A month-long gap is inexcusable of course. Anyway, my excuses are holiday, seasonal lack of exciting releases and a nagging sense I should be searching for a new job. I have your sympathy now, don’t I?
This is a single from a couple of months back, from an album about 10 months back. Topical. It’s the only obviously Princey song from TV On The Radio’s reputedly very Princey Dear Science, funking along with a guitar riff that could cut your hair. Still, while the album might not be massively Minneapolitan, it’s completely bloody amazing and the global critical consensus says, “Here, here.” Everyone’s jumped on board now, possibly because it’s the most accessible thing TVOTR have done; there’s a sense of relief they’ve shipped out challenging for tuneful, but even though the sound was murkier on Return To Cookie Mountain, it was really no less melodic. You just had to try a little harder. Maybe no one wants to try a little harder.
We didn’t try all that hard here, mind. No chance Junior could keep still in the car seat as TVOTR hit their groove, but we reserved our critical faculties for Kyp Malone’s name. Surely no one’s called Kyp? “Harvey at nursery’s middle name is Kyp.” I’ll take her at her word.
In some cold sense, Lady GaGa is a fantastic pop star – all glitz and Vegas glamour, ever-changing, seemingly personality-free – yet it’s those very things that make her one big nothing. In my shady day job as editor of a horrifyingly mainstream music site, GaGa is a godsend. She’s full of juicy quotes, decked out in a new flesh-flashing doily every day, selling phenomenal amounts of records and it’s all so… so… boring.

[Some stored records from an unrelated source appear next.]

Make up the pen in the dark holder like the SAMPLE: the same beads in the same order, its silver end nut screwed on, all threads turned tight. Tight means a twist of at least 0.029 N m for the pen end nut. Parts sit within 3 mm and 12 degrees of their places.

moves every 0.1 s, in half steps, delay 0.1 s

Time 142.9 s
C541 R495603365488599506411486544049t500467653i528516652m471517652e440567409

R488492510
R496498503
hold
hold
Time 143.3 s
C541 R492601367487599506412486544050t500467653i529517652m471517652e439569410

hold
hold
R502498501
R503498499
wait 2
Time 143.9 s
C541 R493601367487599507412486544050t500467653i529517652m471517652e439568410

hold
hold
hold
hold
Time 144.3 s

On the other hand, she put on a sterling if robotic show at Glastonbury and ‘Just Dance’, ‘Poker Face’ and ‘Paparazzi’ are the sort of ear-worms that The Saturdays, say, would kill for. I’ve gone with the third single here because – hey! – it’s recent and we’re nothing if not bleeding-edge. ‘Paparazzi’ is a huge great clunking metaphor for slavish empty adoration; just the kind GaGa needs for these 15 minutes.
Is Junior her biggest fan? She shuffles in her seat as she takes the standard eon to eat her cornflakes, but in the end the song merits a shrug. I try to fire some debate: “Do you know what ‘Paparazzi’ means?” “Morris has got one.” Her friend Morris calls his dad “Papa”, you see. Maybe he’s seen him sneak off into the night with his Canon, in hot pursuit of a mini-Madonna in a bubble dress. It’s a living.